2. Taster nach Anspruch 1,
dadurch gekennzeichnet,
dass der Arm (4) mittels eines Rastelementes (7) an der Haltevorrichtung (3) festsetzbar
ist.
3. Taster nach Anspruch 2,
dadurch gekennzeichnet,
dass das Rastelement (7) an der Oberseite des Arms (4) angeformt ist und mit einer an
der Haltevorrichtung (3) angeformten Nase (8) zusammenwirkt.
4. Taster nach den Ansprüchen 1 bis 3,
dadurch gekennzeichnet,
dass der Arm (4) an der Unterseite der Haltevorrichtung (3) schwenkbar gelagert ist.
5. Taster nach Anspruch 1 und 2,
dadurch gekennzeichnet,
dass die Haltevorrichtung (3) aus einem plattenförmigen Element (10) besteht, an dessen
Oberseite Montagenocken (11) zur Festlegung der Haltevorrichtung (3) an einer Traverse
(9) angeordnet sind.
6. Taster nach Anspruch 5,
dadurch gekennzeichnet,
dass an einer der Querseite (12) in der Fläche des plattenförmigen Elementes (10) eine
Rastzunge (13) vorgesehen ist.
7. Taster nach Anspruch 5,
dadurch gekennzeichnet,
dass an der anderen Querseite (15) die Halterung (16) für die Schwenkachse (17) des Arms
(4) angeordnet ist, welche unterhalb des plattenförmigen Elementes (10) verläuft.
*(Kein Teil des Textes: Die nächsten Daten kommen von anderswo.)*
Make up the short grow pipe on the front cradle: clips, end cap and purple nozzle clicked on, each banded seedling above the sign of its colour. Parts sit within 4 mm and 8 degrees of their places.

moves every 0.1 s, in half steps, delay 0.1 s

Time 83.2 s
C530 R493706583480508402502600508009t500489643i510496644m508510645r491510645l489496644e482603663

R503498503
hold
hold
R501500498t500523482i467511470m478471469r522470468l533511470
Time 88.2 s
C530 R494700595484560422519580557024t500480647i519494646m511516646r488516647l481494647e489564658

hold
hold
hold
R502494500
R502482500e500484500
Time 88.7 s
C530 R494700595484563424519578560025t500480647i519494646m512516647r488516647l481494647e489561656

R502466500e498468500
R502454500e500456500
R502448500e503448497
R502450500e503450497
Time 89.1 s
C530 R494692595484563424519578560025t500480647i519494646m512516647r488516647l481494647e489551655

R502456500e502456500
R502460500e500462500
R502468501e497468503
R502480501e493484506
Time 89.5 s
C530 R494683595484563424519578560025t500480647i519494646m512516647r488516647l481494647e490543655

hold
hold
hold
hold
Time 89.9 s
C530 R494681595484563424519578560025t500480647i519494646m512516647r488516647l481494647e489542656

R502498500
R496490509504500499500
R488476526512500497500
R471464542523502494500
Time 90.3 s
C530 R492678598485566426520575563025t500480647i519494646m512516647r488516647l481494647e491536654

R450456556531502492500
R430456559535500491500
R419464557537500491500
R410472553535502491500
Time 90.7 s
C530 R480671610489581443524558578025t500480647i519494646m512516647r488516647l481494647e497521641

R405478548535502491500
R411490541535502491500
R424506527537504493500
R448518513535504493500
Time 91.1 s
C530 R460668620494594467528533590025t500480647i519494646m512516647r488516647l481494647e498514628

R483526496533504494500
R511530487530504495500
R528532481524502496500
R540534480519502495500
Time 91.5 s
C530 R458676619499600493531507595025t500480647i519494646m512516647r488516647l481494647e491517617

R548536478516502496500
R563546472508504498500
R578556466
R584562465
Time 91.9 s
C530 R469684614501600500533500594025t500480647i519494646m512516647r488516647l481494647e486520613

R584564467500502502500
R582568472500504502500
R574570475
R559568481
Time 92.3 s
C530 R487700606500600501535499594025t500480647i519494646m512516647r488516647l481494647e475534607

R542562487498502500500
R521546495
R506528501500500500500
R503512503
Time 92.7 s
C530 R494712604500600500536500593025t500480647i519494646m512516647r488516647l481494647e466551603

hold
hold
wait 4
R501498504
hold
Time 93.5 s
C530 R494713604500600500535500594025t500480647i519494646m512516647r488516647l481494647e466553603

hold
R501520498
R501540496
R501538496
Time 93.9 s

8. Taster nach Anspruch 7,
dadurch gekennzeichnet,
dass an der Schwenkachse (17) des Arms (4) ein Hebelarm (18) zur Festlegung der Feder
(19) angeformt ist.
9. Taster nach den Ansprüchen 7 und 8,
dadurch gekennzeichnet,
dass im Bereich der Halterung (18) für die Schwenkachse (17) an der Unterseite des plattenförmigen
Elementes (10) zwei Schenkelstege (20) und (21) angeformt sind, zwischen denen die
an der Haltevorrichtung (3) fixierte Feder (19) angeordnet ist.
10. Taster nach einem der Ansprüche 5 bis 9,
dadurch gekennzeichnet,
dass in der Fläche des Elementes (10) an der Oberseite eine Aufnahme (22) für einen elektrischen
Kontakt (23) für die Schleifkontakte (6.1) und (6.2) vorgesehen ist.
11. Wäschebehandlungsmaschine insbesondere Wäschetrockner mit einer in einem Gehäuse drehbar
gelagerten Trommel, einer mit einer Tür verschließbaren Beschickungsöffnung, sowie
einem Gebläse und einer Heizeinrichtung zur Erzeugung eines Prozessluftstromes, der
über einen Wärmetauscher strömt, wobei im Gehäuse des Wäschetrockners eine Haltevorrichtung
(3) angeordnet ist, an der ein Arm (4) schwenkbar gelagert ist, an dessen freiem Ende
mindestens ein Schleifkontakt (5) vorgesehen ist, der mit der Trommel (2) in Wirkverbindung
steht, nach einem oder mehreren der vorhergehenden Ansprüche 1 bis 10.